(90:9:1)squared

A rule about online engagement has floated around the internet for a few years now. It is called the Rule of Participation Inequality, or the 90:9:1 Principle. It goes something like this:

User participation in any online internet community generally follows the 90:9:1 principle:

  • 90% of community members are lurkers who read or observe, but don’t contribute
  • 9% of community members edit or respond to content but don’t create content of their own
  • 1% of community members create new content

I think the Principle applies to quite a lot more than just online communities. In fact, I’m struggling to find situations where it doesn’t apply. Certainly, when innovation attempts are seeking to understand prospective customers better, one of the most effective shortcuts says to go and find the 1% (‘influencers’) and tap into their perspectives and opinions.

Except, not quite. In Innovation World – a place where we’re looking for step-change, ’10x’ solutions – it is always important to remember the (too-)oft used Henry Ford quote, “If I had asked people what they wanted, they would have said faster horses.” Customers, in other words, tend to be step-change-blind. In amongst the myriad other biases we all carry around with us, comes Zero-Sum Bias. This is the bias that encourages us to believe that life is a big game of whack-a-mole. The moment we solve one problem, the next one turns up. Life is win-lose.

The combination of this pair of inherent weaknesses leads to the recognition that, when it comes to innovation, most people’s instincts are, at best, ‘unhelpful’. I have a sneaking suspicion that the pair also forms much of the basis for Carlo Cipolla’s ‘Basic Laws Of Human Stupidity. And especially Law 1: ‘Everyone always and inevitably underestimates the number of stupid people in circulation’.

It is with Cipolla’s life-changing (life-affirming? (Cipolla isn’t trying to be cruel)) essay in mind that has caused Systematic Innovation World to implement our own version of the 90:9:1 Principle. Enter the (90:9:1)squared version.
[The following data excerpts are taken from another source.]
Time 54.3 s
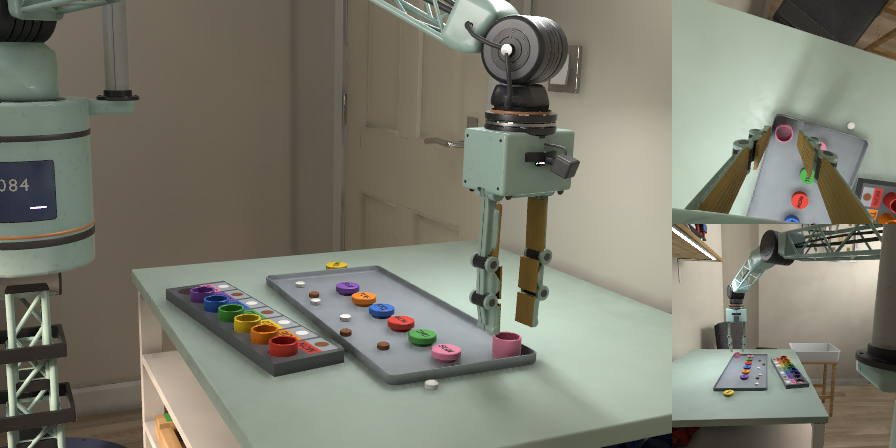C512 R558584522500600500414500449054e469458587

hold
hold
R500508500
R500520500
Which states that, once you’ve found the 1% of useful ‘content providers’, that 1% is subject to another 90:9:1 split:

90% of the 1% will be irretrievably caught in the Faster-Horse/Zero-Sum traps

9% of the 1% can intellectually accept the traps are escapable

1% of the 1% have successfully escaped the traps at some point in their lives

Or, put another way, about 0.01% of a population are able to provide meaningful innovation insight.

The first implication of this is that, unless we have access to very high numbers of interviewees or surveyees and even better filters, we’re better off not bothering.

The second is that, if you can find the meaning providers, you should try and keep a tight hold of them.

The third is that the tighter you hold, the faster they will escape.